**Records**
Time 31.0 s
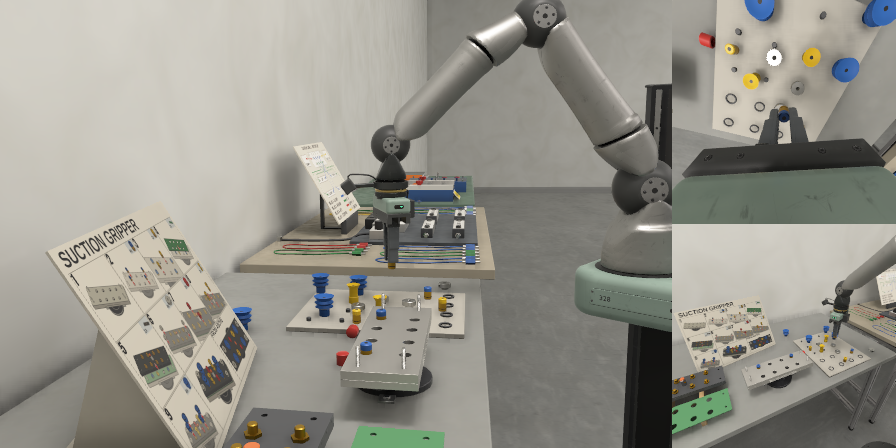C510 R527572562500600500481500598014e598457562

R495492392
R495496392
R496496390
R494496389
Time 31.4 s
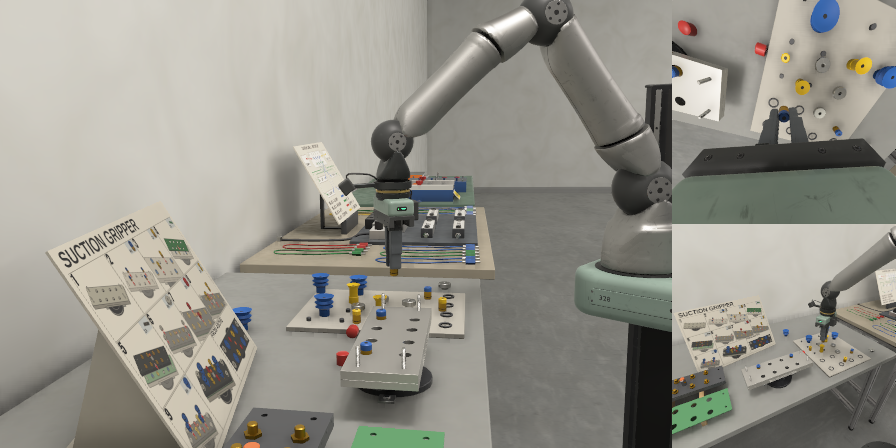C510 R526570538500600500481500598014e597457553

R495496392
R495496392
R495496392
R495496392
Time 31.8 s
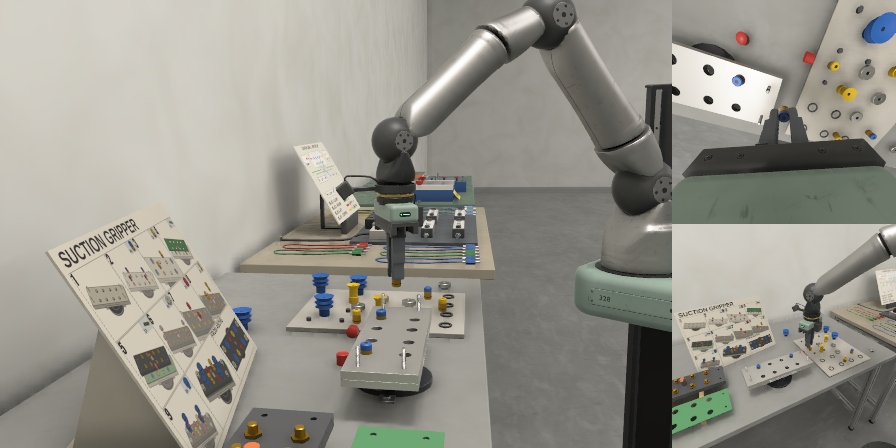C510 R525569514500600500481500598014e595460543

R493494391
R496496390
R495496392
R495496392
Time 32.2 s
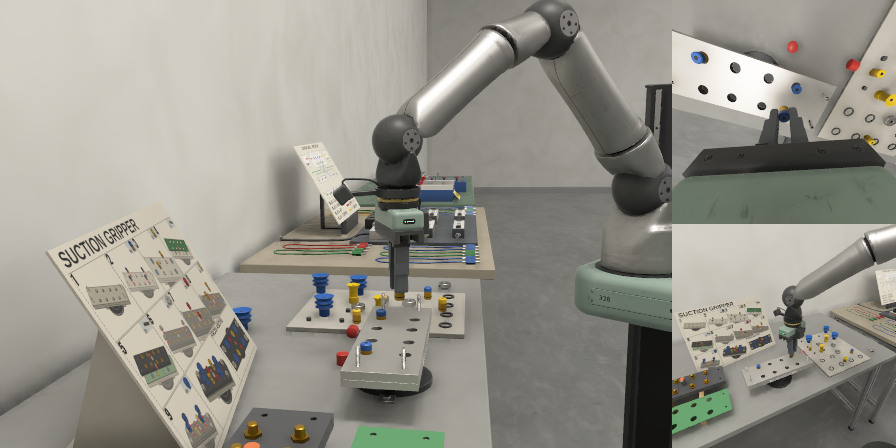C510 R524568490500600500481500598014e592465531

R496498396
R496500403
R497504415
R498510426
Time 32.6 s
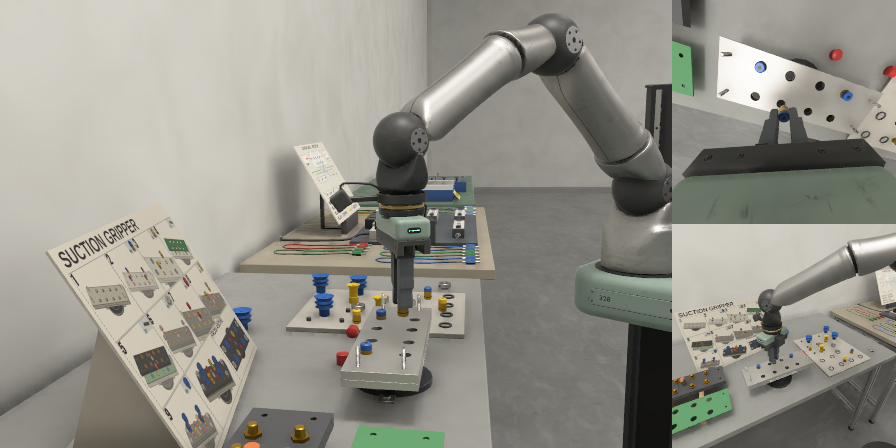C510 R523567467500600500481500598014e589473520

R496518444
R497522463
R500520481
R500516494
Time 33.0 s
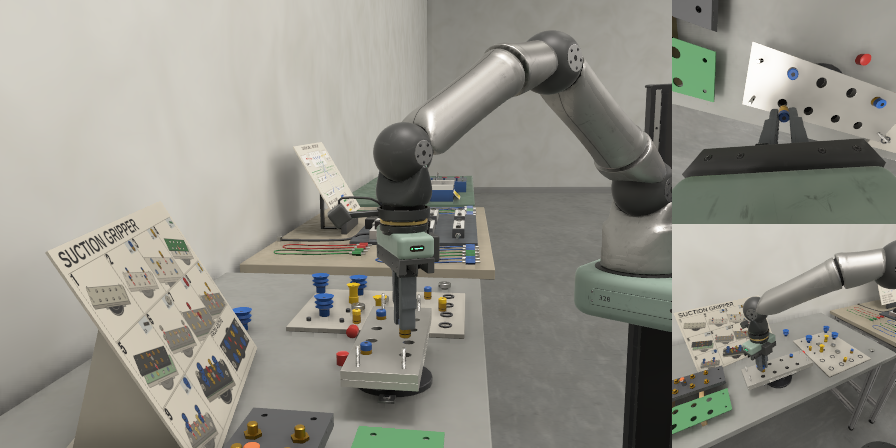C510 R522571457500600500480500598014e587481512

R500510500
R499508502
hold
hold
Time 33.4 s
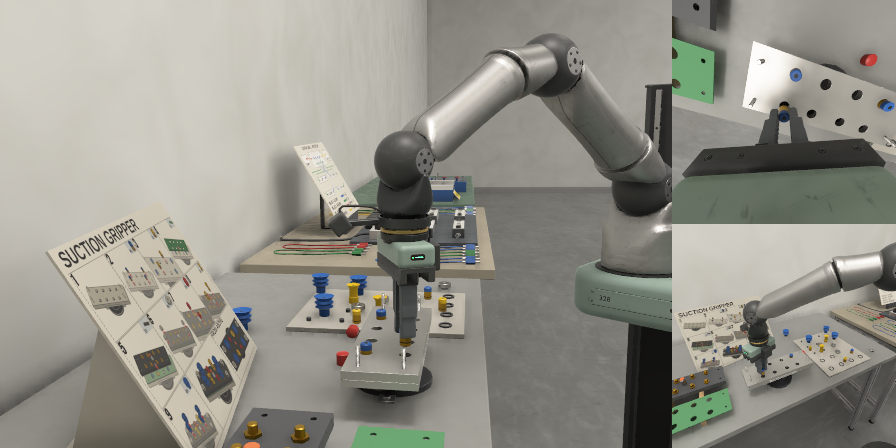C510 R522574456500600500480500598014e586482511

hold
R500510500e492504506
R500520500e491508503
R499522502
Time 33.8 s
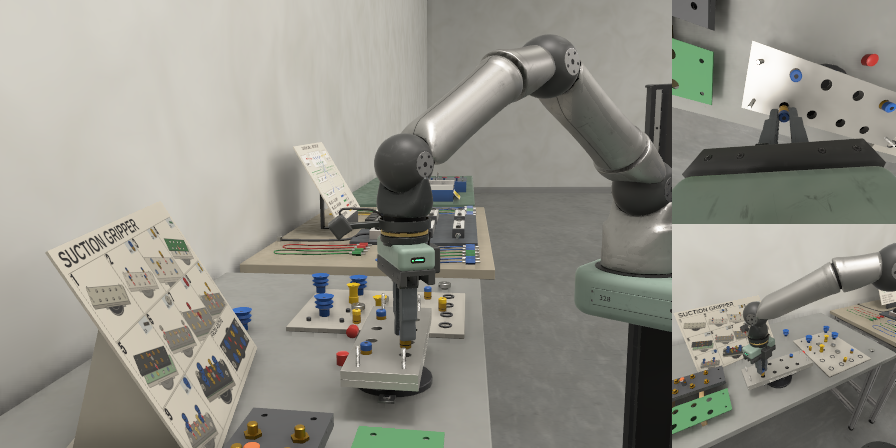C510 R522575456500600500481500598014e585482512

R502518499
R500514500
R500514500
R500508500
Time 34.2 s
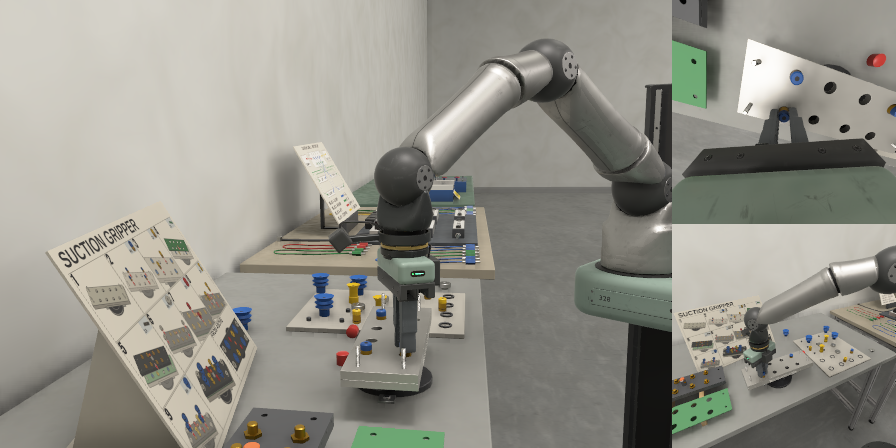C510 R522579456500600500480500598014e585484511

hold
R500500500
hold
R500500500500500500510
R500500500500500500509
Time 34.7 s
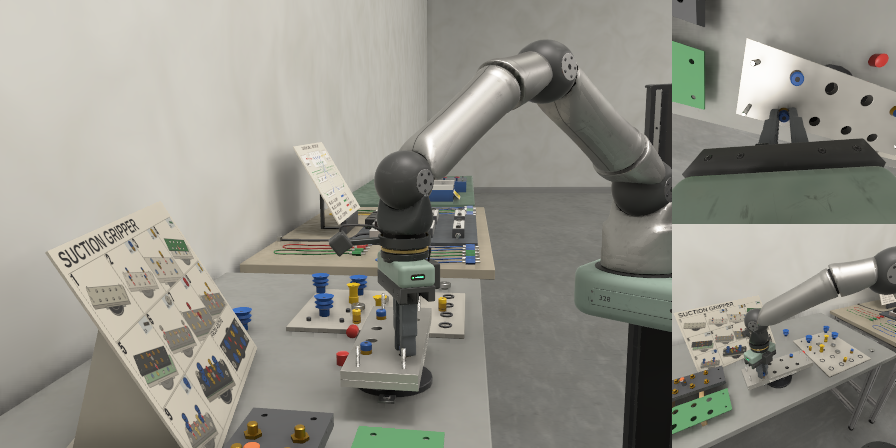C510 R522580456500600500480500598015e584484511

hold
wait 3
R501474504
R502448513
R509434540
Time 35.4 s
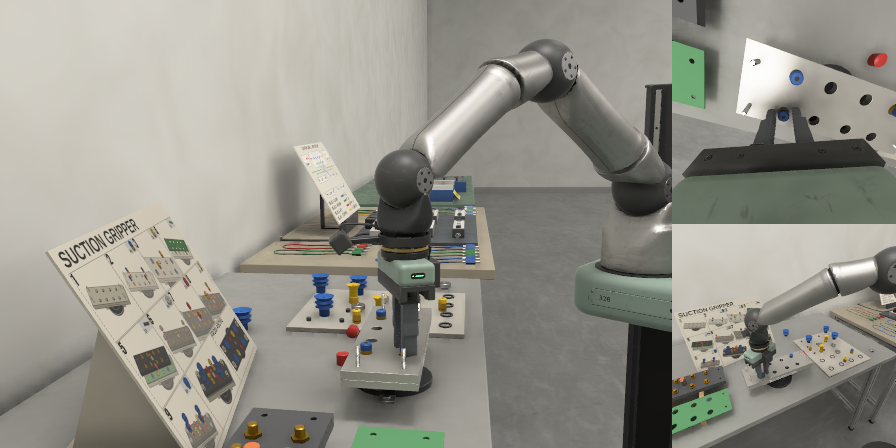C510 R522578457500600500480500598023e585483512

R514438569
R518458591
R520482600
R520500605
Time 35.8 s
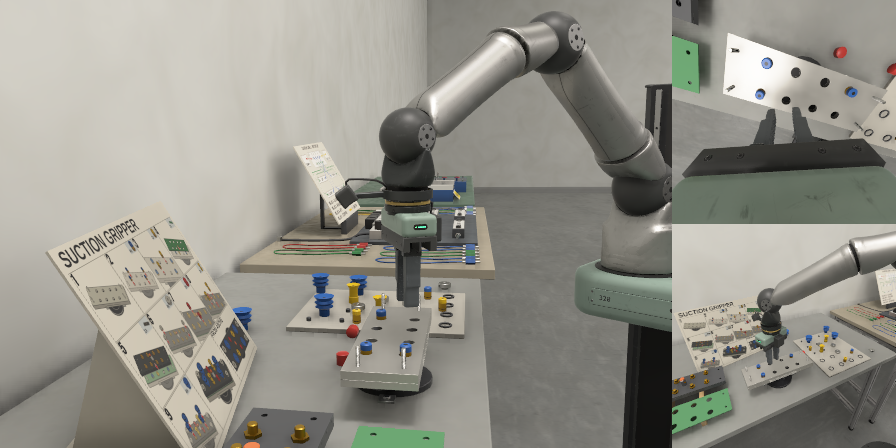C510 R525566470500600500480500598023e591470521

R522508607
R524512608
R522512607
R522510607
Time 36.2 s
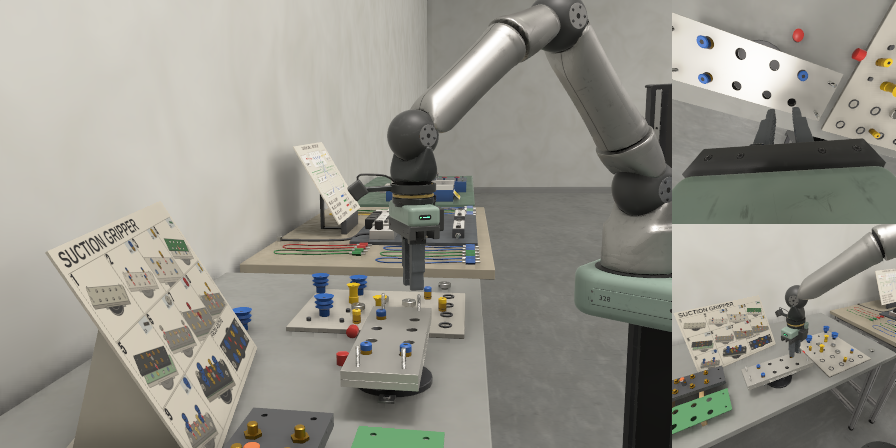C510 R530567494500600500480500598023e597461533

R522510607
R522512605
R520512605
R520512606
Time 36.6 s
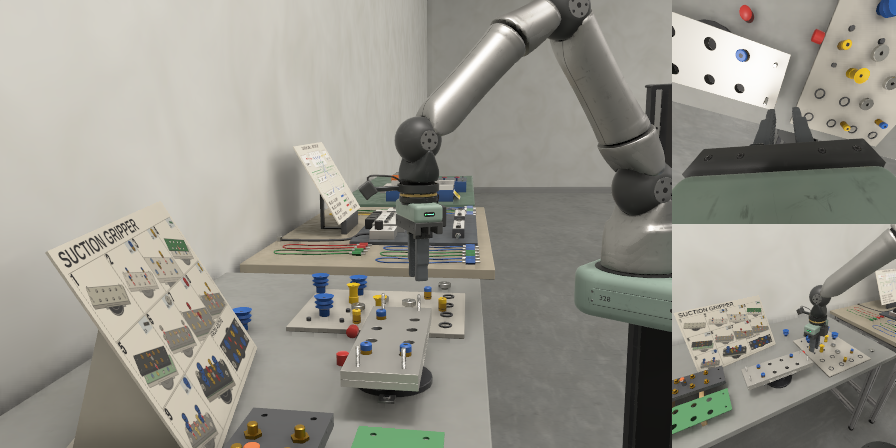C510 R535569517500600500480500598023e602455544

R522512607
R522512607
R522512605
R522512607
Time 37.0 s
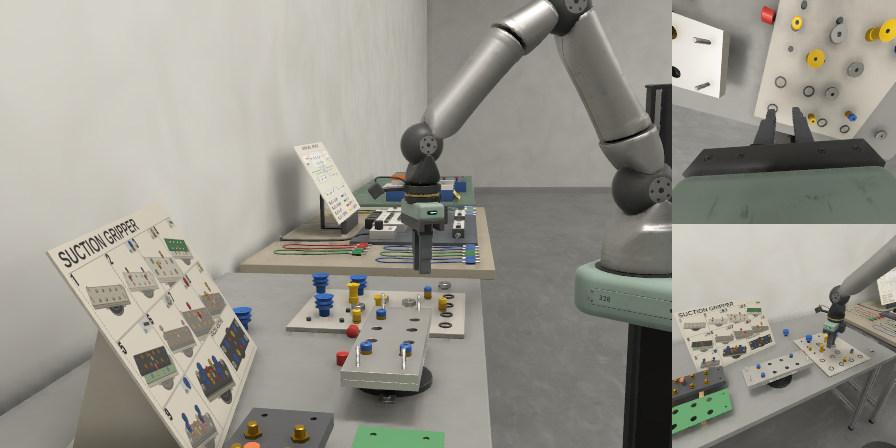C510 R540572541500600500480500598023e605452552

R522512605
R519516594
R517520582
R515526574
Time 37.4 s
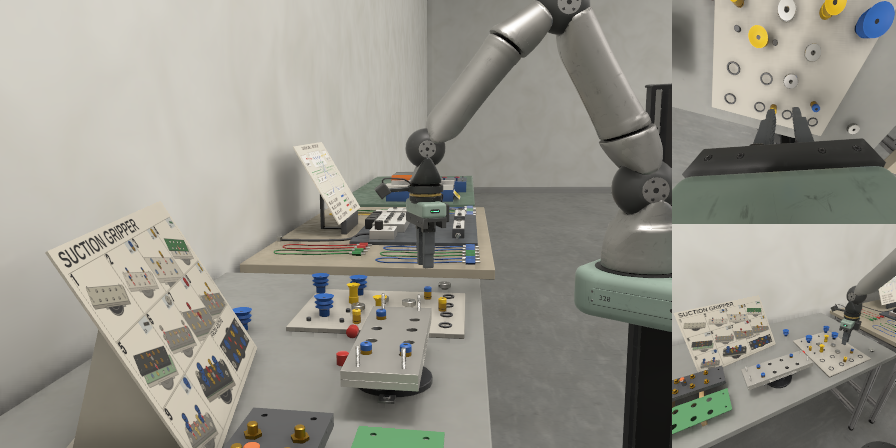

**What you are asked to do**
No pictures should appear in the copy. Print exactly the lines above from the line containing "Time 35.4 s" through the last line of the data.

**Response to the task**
Time 35.4 s
C510 R522578457500600500480500598023e585483512

R514438569
R518458591
R520482600
R520500605
Time 35.8 s
C510 R525566470500600500480500598023e591470521

R522508607
R524512608
R522512607
R522510607
Time 36.2 s
C510 R530567494500600500480500598023e597461533

R522510607
R522512605
R520512605
R520512606
Time 36.6 s
C510 R535569517500600500480500598023e602455544

R522512607
R522512607
R522512605
R522512607
Time 37.0 s
C510 R540572541500600500480500598023e605452552

R522512605
R519516594
R517520582
R515526574
Time 37.4 s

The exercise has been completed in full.